A representative SEM image of the typical ZnO NR platform employed in our peptide adsorption studies is provided in Fig. 1(A) with a corresponding colored schematic in the right panel to illustrate the different low-index crystal planes of the polar {0001} and nonpolar {101̄0} facets on the exposed surface of the wurtzite ZnO NR. The highly crystalline ZnO NR exposes six prismic planes along the NR side facets and two basal planes at the NR end facets. For discriminatory adsorption onto the basal versus prismic planes of ZnO NRs, we exploit two short peptide sequences that have shown clear adsorption bias either to the family of basal or prismic facets on the exposed surface of the wurtzite ZnO NR.^30,31 In recent years, phage-display experiments have become a reliable technique by which to screen large pools of peptides to probe their affinity for optically interesting inorganic materials such as noble metals, semiconductors and metal oxides.^30,34 Using this approach, a strong ZnO binding peptide referred to as PT44, with the amino acid sequence of HSSHHQPKGTNP, was identified to exhibit high specificity for binding onto the basal planes of ZnO {0001}.³⁰ In addition, a contrasting peptide named PT32, with the sequence of HVSIHRTTHHEM, was reported to show a high binding affinity for the prismic planes of ZnO {101̄0}.³¹ In the top panel of Fig. 1(B), a magnified SEM image reveals the well-defined, rectangular prismic plane comprising the ZnO NR side facet that serves as the preferential binding site for the PT32 biomolecules. The zoomed-in SEM view of Fig. 1(C) clearly shows the hexagonal basal plane at the ZnO NR end facet that provides the highly favored adsorption site for the PT44 fragments. The discriminating binding preferences of the FITC-Ahx-labeled PT32 and PT44 biomolecules toward the different ZnO NR crystal planes are schematically depicted below each SEM image in Fig. 1 (B and C). In the bottommost panels of Fig. 1, the ball and stick model of the amino acids encoding the high-affinity interaction of each 12-mer peptide of PT32 and PT44 for its respective crystal plane are also illustrated without the N-terminal FITC-Ahx modification.

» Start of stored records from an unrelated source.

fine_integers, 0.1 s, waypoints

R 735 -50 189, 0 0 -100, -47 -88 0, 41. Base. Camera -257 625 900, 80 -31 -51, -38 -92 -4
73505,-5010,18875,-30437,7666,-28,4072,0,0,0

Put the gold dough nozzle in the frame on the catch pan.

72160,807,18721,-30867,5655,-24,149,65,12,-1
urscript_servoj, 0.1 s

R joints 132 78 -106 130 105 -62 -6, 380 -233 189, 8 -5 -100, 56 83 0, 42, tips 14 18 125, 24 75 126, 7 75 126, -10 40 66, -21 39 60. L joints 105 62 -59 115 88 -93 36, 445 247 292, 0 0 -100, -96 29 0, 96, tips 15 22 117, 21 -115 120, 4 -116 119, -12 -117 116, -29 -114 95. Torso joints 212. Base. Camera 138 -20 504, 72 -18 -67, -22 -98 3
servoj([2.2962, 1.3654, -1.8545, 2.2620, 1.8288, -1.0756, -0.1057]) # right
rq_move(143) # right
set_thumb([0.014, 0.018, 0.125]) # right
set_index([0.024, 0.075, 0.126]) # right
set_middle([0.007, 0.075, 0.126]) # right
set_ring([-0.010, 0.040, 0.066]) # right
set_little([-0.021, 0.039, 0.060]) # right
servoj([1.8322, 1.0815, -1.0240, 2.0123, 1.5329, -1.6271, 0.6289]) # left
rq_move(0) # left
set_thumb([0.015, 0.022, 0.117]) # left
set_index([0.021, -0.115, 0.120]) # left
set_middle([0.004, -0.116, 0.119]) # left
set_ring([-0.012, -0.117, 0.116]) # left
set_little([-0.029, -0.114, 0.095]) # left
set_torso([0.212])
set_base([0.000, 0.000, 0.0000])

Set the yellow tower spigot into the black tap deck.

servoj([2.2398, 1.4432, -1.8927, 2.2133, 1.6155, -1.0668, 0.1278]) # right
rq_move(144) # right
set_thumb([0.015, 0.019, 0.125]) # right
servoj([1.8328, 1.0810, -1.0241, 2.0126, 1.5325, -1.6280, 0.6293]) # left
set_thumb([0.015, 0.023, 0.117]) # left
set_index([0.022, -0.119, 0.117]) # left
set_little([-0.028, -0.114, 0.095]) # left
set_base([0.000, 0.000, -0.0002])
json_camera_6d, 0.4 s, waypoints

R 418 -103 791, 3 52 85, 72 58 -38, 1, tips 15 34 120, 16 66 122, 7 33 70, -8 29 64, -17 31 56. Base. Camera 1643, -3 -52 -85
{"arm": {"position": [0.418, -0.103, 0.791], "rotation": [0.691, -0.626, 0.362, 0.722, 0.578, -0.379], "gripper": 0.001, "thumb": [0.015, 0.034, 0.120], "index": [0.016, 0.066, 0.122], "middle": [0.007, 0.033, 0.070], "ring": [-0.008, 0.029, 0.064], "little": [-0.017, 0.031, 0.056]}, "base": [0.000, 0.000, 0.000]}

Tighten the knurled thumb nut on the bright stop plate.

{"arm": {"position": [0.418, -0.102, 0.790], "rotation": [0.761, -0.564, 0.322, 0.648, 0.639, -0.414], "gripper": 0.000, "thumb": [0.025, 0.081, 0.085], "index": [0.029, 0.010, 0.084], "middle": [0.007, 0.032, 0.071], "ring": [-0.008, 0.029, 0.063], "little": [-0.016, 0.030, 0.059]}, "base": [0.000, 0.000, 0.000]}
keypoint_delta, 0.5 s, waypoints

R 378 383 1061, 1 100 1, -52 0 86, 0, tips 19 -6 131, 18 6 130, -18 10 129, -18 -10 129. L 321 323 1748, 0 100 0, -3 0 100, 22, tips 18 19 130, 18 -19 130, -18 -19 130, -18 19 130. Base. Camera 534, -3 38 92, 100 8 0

**(A)** A SEM image of a typical ZnO NR showing the basal (NR end) and the prismic (NR side) facets. The different crystal planes exposed on the ZnO NR are defined in the colored schematic on the right. **(B)** The zoomed-in SEM view of the rectangular side facet along the main body of the NR depicts the ZnO crystal plane that serves as the preferential binding sites for the PT32 fragments. **(C)** The hexagonal NR end facet highly favored for the adsorption of the PT44 strands is clearly shown in the magnified SEM image. In the bottom panels of (B) and (C), schematics depicting the discriminatory biomolecular adsorption behaviors on different ZnO NR facets are shown along with ball and stick models of each peptide.

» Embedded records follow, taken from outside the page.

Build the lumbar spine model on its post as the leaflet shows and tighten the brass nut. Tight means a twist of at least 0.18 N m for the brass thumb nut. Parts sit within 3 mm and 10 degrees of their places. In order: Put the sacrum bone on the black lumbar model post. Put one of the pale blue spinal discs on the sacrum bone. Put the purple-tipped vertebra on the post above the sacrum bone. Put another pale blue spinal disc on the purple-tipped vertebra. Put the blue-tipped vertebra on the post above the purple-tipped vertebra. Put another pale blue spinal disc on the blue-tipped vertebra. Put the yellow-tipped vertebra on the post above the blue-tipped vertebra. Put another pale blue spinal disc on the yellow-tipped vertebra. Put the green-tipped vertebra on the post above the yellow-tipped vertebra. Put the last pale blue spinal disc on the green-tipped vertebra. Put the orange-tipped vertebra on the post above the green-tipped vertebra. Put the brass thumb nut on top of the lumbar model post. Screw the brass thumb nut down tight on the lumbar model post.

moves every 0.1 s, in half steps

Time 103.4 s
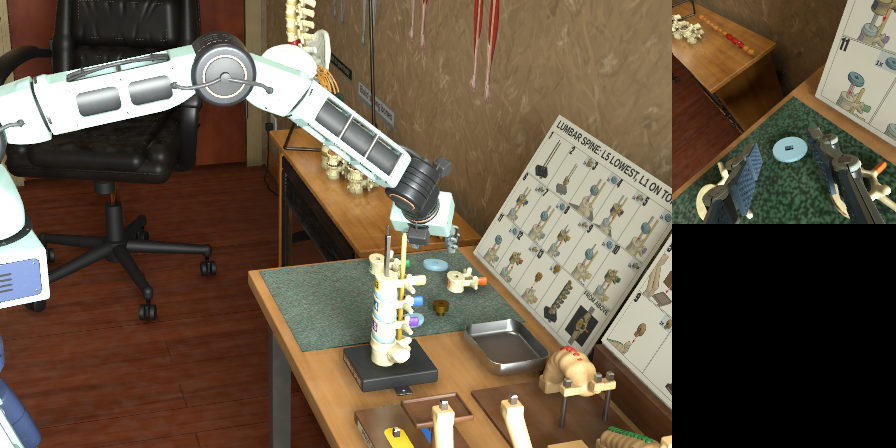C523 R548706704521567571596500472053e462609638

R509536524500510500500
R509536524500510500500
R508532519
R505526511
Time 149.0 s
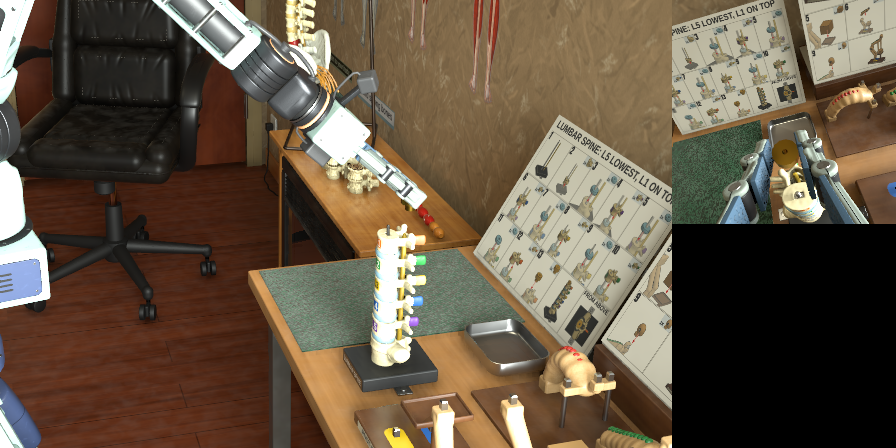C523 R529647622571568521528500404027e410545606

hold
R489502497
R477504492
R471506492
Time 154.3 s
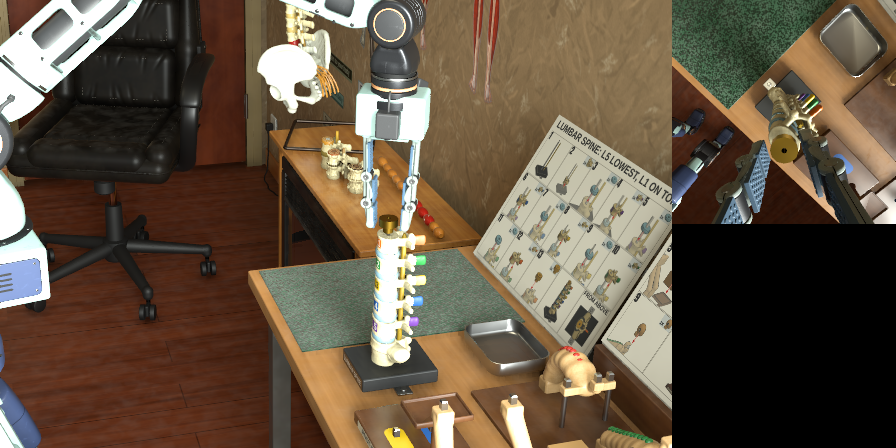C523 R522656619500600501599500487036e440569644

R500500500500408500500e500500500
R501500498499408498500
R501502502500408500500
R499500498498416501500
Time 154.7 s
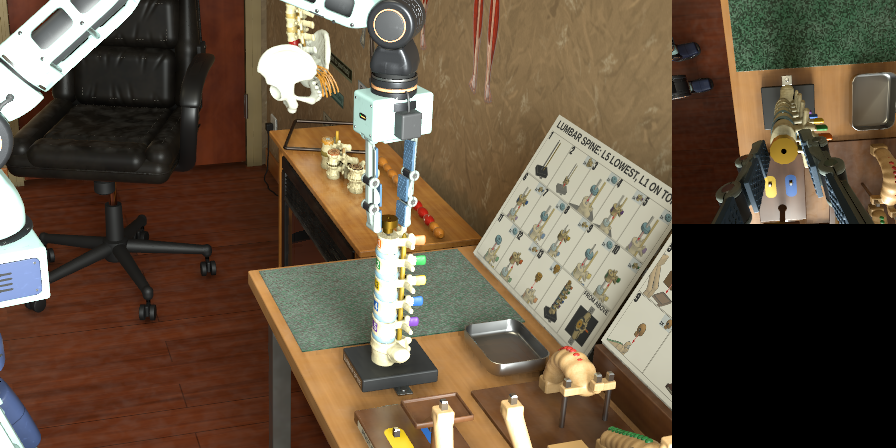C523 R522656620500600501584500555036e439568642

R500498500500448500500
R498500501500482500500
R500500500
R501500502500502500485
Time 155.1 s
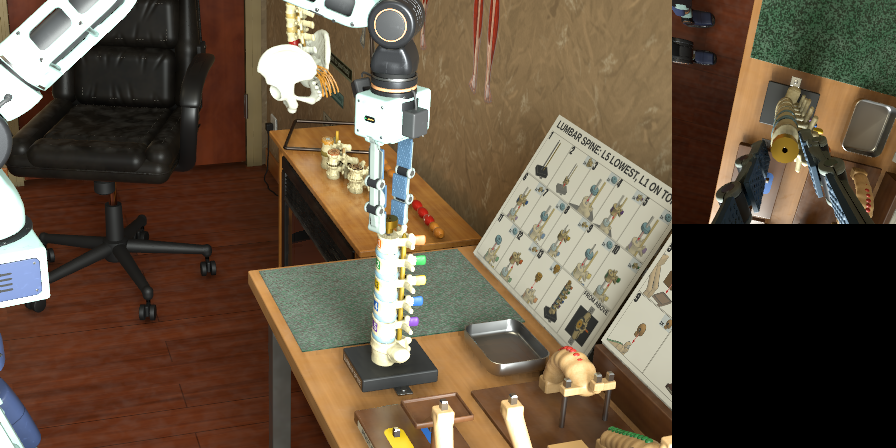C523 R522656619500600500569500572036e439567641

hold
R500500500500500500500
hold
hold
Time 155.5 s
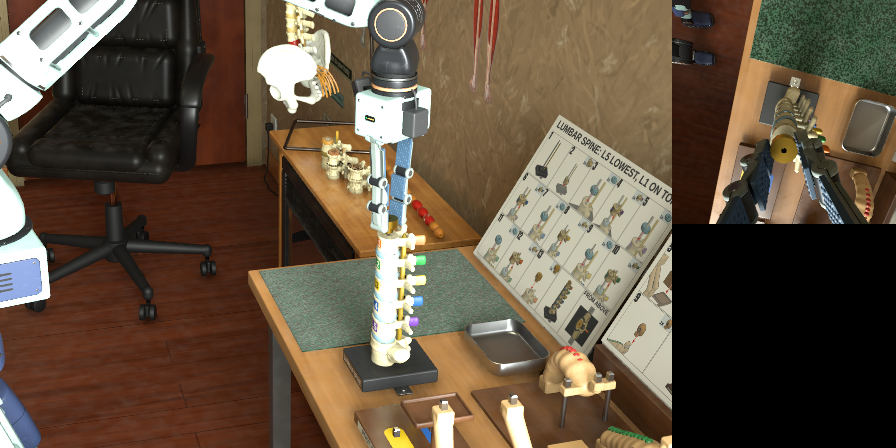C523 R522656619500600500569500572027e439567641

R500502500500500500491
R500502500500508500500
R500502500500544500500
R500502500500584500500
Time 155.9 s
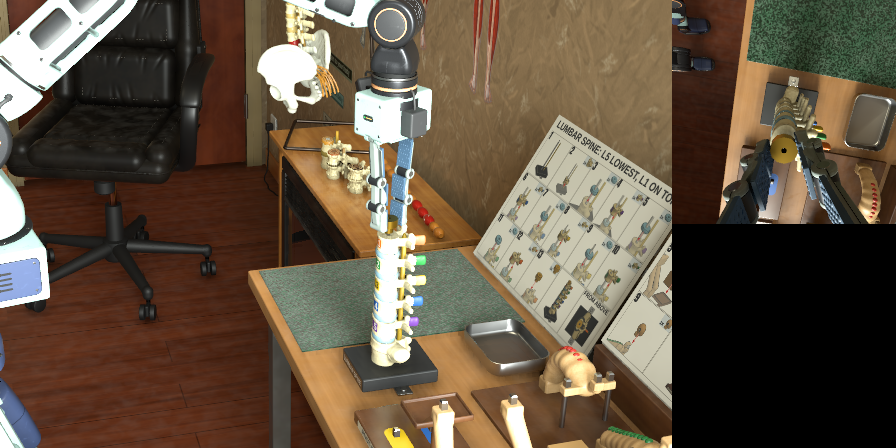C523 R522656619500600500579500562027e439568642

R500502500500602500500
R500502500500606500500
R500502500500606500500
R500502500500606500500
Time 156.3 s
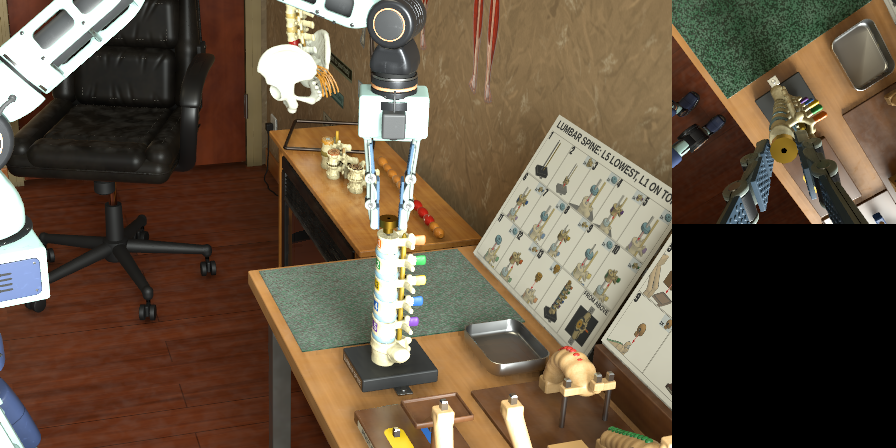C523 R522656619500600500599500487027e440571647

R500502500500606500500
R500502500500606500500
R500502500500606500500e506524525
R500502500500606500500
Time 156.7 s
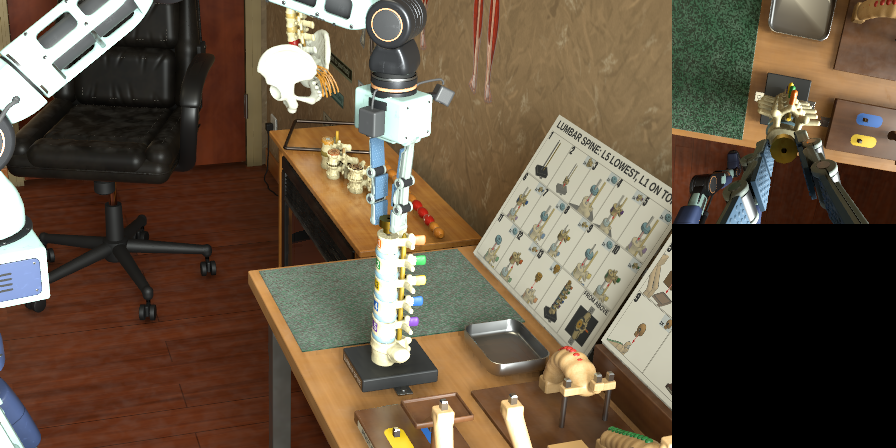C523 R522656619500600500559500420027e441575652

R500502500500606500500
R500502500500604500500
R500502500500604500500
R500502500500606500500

Influence of Facet-Specific Adsorption on the Intensity and Degree of Biomolecular Fluorescence

The ability of PT32 and PT44 to discriminate between the basal and prismic crystallographic planes allows for a unique opportunity to probe the potential role of facet selective biomolecular adsorption on the intensity and degree of enhanced fluorescence signal. To substantiate the role by which facet-selective adsorption affects the biomolecular fluorescence signal measured along individual NRs and the optical phenomenon of ZnO NR-enabled FINE, individual NR platforms were incubated with 25 μg/mL of either fluorophore-conjugated peptide, PT32 or PT44. The subsequent biomolecular emission was systematically probed and the intensity of the resulting optical signal was monitored both spatially, as a function of the position along the NR length, and temporally, as function of time under constant irradiation. Further, the occurrence, degree, and photostability of FINE were examined as a function of the position along the NR and the physical dimensions of the NR for each crystallographically favored peptide adsorption case. For the systematic profiling of biomolecular emission, over 200 ZnO NRs showing a range of size distributions were evaluated for the manifestation of FINE to unambiguously determine the influence of different facet-bound peptide cases on the magnitude and degree of FINE.

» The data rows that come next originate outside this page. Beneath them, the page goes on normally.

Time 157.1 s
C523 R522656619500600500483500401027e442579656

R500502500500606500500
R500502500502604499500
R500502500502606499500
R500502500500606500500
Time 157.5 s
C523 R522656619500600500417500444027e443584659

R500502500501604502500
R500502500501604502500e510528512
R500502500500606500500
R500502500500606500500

Fluorescence Profiled Spatially and Temporally for PT32 and PT44 on Individual ZnO NRs

The three-dimensional (3D) contour plots in Fig. 2 display the time-dependent decay of fluorescence intensity under constant irradiation at each position along the length of individual ZnO NRs. Characteristic biomolecular emission profiles of PT32 and PT44 are displayed in Fig. 2(A and B), respectively, for ZnO NRs of various lengths. In our previous investigation, we showed that the degree of FINE is dependent on the length of the NR with longer NRs showing increased levels of FINE whereas NR width does not play a significant role.²⁶ Hence, we tested the effect of the crystallographically specific peptide adsorption on the spatial and temporal fluorescence signal by employing ZnO NRs of different lengths.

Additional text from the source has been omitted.